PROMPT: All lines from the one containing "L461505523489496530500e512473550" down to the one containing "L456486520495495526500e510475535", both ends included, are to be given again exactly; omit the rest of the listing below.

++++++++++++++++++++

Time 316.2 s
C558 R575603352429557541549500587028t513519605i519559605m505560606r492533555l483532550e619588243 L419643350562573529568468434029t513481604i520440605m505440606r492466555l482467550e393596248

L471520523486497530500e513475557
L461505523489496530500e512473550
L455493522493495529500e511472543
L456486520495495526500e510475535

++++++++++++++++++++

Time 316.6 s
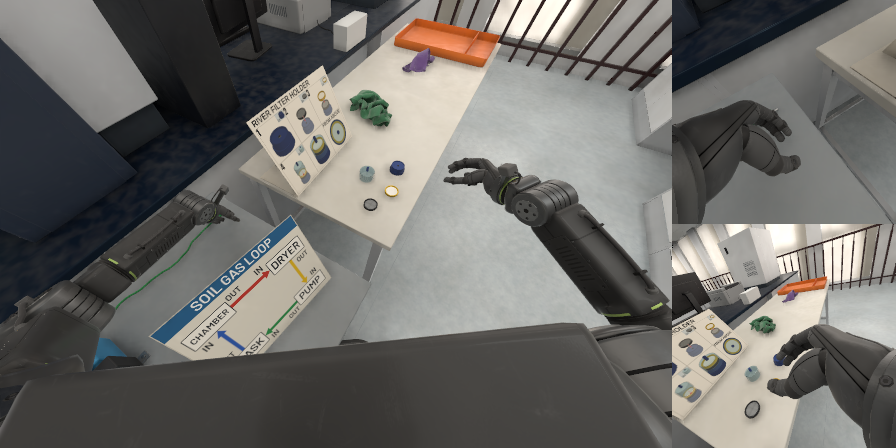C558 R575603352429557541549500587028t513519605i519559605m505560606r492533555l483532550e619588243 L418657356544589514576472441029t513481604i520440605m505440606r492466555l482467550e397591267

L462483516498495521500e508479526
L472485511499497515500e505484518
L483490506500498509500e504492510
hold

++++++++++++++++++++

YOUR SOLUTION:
L461505523489496530500e512473550
L455493522493495529500e511472543
L456486520495495526500e510475535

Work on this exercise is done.